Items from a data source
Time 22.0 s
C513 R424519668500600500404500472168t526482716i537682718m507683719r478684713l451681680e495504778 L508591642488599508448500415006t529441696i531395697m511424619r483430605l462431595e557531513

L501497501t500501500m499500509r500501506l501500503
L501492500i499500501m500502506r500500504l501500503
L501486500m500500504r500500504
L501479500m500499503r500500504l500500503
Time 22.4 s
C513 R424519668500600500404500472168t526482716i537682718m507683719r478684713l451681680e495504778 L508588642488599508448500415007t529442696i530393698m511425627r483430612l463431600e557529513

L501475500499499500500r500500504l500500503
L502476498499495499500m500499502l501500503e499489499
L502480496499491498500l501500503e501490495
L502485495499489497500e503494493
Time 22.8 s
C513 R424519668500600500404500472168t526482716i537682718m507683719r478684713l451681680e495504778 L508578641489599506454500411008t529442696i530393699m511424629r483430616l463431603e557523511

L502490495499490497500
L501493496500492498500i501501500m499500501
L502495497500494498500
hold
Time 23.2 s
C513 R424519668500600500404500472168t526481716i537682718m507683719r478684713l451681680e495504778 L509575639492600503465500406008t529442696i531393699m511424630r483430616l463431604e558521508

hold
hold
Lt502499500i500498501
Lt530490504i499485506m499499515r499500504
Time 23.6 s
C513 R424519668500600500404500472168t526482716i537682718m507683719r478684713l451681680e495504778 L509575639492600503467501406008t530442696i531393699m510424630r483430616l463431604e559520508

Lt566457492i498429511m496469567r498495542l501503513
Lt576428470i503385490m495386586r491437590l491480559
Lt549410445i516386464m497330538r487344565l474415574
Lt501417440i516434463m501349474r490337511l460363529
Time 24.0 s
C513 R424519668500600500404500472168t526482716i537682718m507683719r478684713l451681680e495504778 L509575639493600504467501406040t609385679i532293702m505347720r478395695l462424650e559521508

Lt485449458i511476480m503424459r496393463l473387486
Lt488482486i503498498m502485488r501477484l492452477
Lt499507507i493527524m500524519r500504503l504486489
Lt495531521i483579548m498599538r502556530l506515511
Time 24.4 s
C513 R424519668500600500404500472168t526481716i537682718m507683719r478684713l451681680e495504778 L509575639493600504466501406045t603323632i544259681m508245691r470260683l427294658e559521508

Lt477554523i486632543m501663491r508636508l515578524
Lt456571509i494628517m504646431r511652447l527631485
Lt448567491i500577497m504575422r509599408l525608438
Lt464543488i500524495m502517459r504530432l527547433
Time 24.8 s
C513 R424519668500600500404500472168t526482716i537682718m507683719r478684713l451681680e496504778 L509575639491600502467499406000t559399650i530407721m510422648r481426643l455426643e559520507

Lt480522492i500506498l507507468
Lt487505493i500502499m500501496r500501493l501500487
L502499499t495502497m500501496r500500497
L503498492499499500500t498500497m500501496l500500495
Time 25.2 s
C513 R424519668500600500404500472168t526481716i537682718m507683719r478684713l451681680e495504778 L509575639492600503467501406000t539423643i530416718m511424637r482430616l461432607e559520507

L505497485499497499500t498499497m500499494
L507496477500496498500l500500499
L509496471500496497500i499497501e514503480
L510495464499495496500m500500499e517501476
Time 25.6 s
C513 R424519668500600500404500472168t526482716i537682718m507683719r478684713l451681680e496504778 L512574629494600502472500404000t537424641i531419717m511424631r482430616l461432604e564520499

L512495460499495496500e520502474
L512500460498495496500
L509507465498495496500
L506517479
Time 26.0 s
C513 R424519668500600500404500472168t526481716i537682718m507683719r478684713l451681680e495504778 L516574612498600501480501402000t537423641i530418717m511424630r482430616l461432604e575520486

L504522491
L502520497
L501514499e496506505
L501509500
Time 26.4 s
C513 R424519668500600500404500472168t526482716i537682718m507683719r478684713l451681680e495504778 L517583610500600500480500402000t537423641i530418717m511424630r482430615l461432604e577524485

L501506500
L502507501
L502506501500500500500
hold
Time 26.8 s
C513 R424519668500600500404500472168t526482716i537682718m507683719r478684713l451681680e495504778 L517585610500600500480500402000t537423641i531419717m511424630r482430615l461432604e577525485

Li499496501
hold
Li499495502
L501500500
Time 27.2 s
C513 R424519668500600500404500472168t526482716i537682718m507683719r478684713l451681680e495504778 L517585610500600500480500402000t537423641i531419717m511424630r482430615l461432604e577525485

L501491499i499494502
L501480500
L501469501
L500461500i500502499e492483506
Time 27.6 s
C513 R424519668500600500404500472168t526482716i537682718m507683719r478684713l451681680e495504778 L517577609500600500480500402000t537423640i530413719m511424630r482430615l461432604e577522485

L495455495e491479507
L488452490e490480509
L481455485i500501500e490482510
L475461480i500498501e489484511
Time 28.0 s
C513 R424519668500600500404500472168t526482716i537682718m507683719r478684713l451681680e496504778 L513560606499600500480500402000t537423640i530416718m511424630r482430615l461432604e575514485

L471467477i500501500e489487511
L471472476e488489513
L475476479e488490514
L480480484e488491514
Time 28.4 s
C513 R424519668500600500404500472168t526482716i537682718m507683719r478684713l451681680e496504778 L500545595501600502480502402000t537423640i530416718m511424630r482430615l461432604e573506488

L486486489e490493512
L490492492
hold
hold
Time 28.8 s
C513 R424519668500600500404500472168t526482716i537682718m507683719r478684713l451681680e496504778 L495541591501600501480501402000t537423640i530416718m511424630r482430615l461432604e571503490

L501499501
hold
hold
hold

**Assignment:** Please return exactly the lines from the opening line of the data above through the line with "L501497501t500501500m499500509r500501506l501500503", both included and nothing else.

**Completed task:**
Time 22.0 s
C513 R424519668500600500404500472168t526482716i537682718m507683719r478684713l451681680e495504778 L508591642488599508448500415006t529441696i531395697m511424619r483430605l462431595e557531513

L501497501t500501500m499500509r500501506l501500503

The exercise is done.